The first thing we need to understand is how people report and describe these crimes; we wanted to build a system that allowed them to provide as much detail as possible in the most natural way, while ensuring privacy as an utmost priority.

It immediately struck him that victims don’t typically use complex hacking or crime terminology in their reports. Nor do they necessarily understand, on an in-depth level, how their laptops or smartphones work at all:

Our solution was to allow the user to write freely, letting them explain in their own language what has happened, and then using natural language processing and machine learning to interpret, categorize and diagnose the attack.

Today, that chatbot is handling around 60 to 70 cases a month that come via The Cyber Helpline’s website from start to finish, says Innes. That’s about 84% of the total caseload, with the rest escalated to the human element of the helpline.

The 20-plus volunteers who staff this line fall into two categories: IT professionals, often quite senior, some of whom offer their time as part of corporate volunteering initiatives; and recent computer science and IT security graduates, looking to build up their CVs. For this latter group, says Innes, it can be a valuable, if sobering, experience to see the real impact that cybercrime has on victims.

Anonymous help with sensitive cases

Using a chatbot to handle most cases offers the additional benefit of anonymity – a definite plus for victims in sensitive situations where they’re being blackmailed by hackers who claim to have webcam footage of them watching online porn, for example, or intimate photos or videos of them in the case of ‘revenge porn’ attacks.

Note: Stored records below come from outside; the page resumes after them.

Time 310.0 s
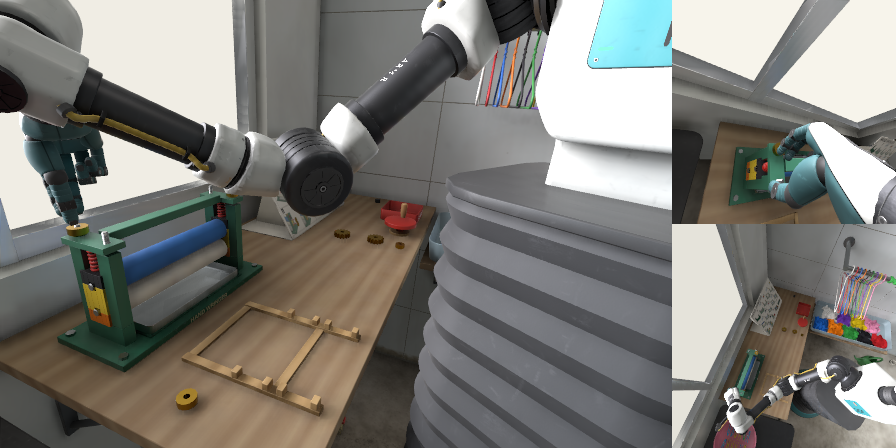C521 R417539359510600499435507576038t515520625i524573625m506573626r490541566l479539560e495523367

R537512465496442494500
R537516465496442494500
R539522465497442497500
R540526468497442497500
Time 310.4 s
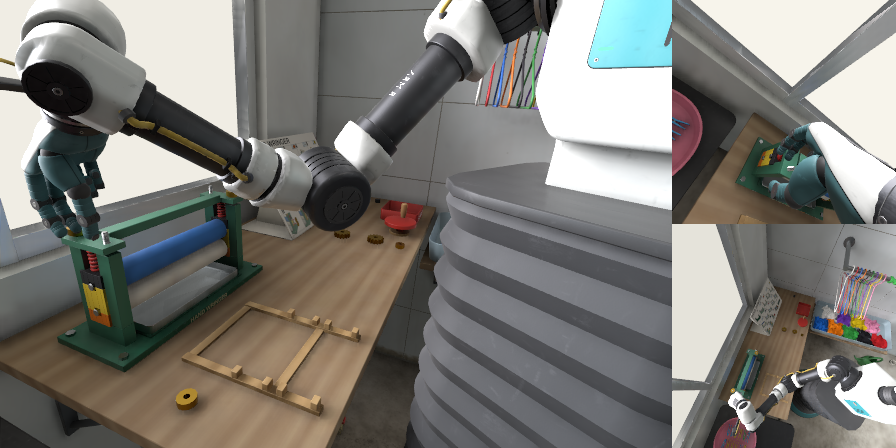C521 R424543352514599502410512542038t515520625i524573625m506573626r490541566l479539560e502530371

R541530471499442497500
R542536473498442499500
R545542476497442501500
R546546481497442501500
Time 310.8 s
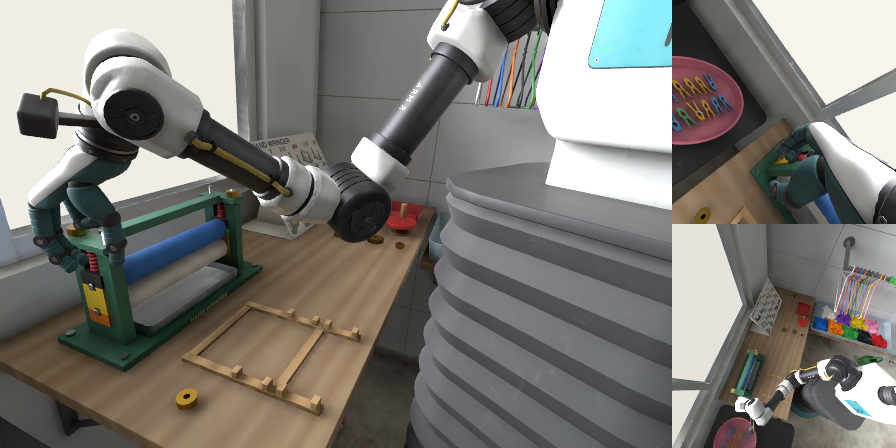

The chatbot is also on the look-out for words and phrases that indicate cases where safeguarding is an issue or threats have been made – particularly relevant in online domestic abuse cases. Here, The Cyber Helpline has partnered with domestic abuse charities to figure out the measures it should take to help potentially vulnerable targets, as such cases are typically progressed more quickly to the human helpline.

As Innes explains, if all lines of communication are shut down, a perpetrator may resort to turning up at their victim’s home or workplace, so it often makes sense to keep at least one line open, which can also help to build evidence against them.

This aspect of the Cyber Helpline’s work looks certain to grow, especially in light of recent warnings from Scotland Yard that Internet-connected smart home gadgets are increasingly opening the door to stalking and abuse of occupants.

In May 2018, for example, Ross Cairns, director of a home electronics installation company in Hale, Manchester, was convicted of stalking his estranged wife by hacking into their home security system to listen to her conversations, as well as her Facebook account and her profile on online dating site, Bumble.

Today, The Cyber Helpline is reliant on funding from its directors and donations from users to keep going, but it’s exploring other options, including private corporate sponsorship or the provision of paid services to police forces. And work to train the chatbot continues, with Greenshoot Labs assisting Innes and his team in matching new attack descriptions to attacks, so that categorization and interpretation of cases improves over time. Says Innes:

For now, I’m pleased that we’ve managed to get the methodology right, for something that nobody else has provided before, in terms of being able to solve the more straightforward cases quickly and efficiently using the chatbot, leaving our volunteers free to apply their expertise to the tougher, more involved cases.